= Night Shift (British TV series) =

Night Shift is a British television series that portrayed people who work the night shift (work during the night).

Night Shift titles

Night Shift was made by a small independent production company called Addictive TV for the ITV network in the United Kingdom. Each episode of Night Shift lasted only five to ten minutes. The show's original run was from 1993 to 1994, while an additional series was produced in 1998. Several of Night Shift's episodes were filmed at the same location, most notably Gatwick Airport and Victoria Station.

The original series featured a model shot, in which a camera moves across a Monopoly-style map of a city into the title, Night Shift, written as a street name. The shot was produced for a pilot in mid-1992, but utilized in the final shows too. The model was constructed by model-maker Peter Poole, and filmed by Dave Hicks. Despite the look, there was no film studio involved: just a Brighton garage. A mini-mist smoke machine was used to add depth to the backlit model, which was about 6 by 4 feet in size. A photo appeared in the design magazine, Creative Review, in the What's New In Design? section.

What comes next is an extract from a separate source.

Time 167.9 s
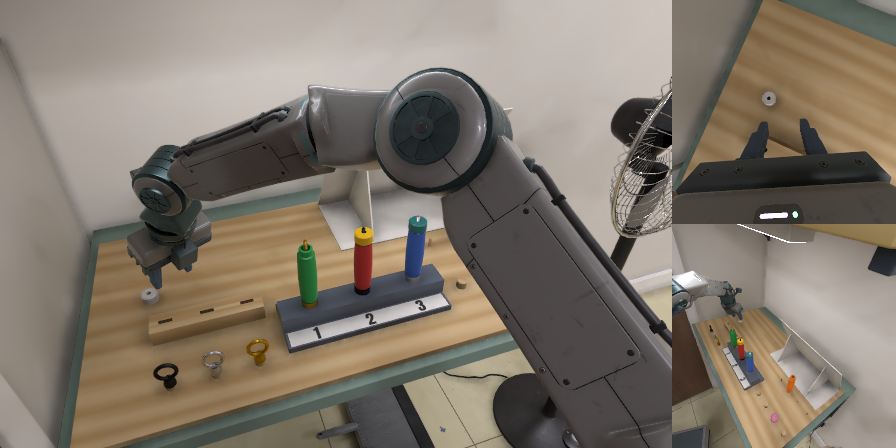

The show, filmed entirely hand-held in a style uncommon at the time, was presented in an informal fashion by the writer and actor, Colin Bennett. Bennett is also known for his appearance on the BBC children's television show, Take Hart, which was presented by Tony Hart.

The short episodes would generally show up at a moment's notice if programmes ran early or it was needed to fill in a small gap. In the latter part of scheduling sometimes two episodes or more would be shown back to back. Colin always appeared sporting an Edmonton Oilers jacket and only removed it once during the entire run. The production crew were often spoken to by the presenter, with reference to "Nick" and "Graham". These names refer to producer/sound recordist Nick Clarke and producer/director Graham Daniels of Addictive TV. The crew sometimes appeared on camera with one episode at Gatwick Airport, weighing baggage. The series was shot by award-winning cameraman Nic Small.

Examples of the shows include a late night visit to a cab firm who were not very busy at all and Colin learnt that most of their time was spent playing cards. Escort agencies, hospitals, lap dancing bars, police stations and even nuclear power plants were frequented by the team. An individual episode was filmed entirely using a nightvision camera out in the dark with the army giving it an eerie green glow. The series was also the first ever television programme allowed to film in Gatwick Airport's control tower (before the BBC series Airport).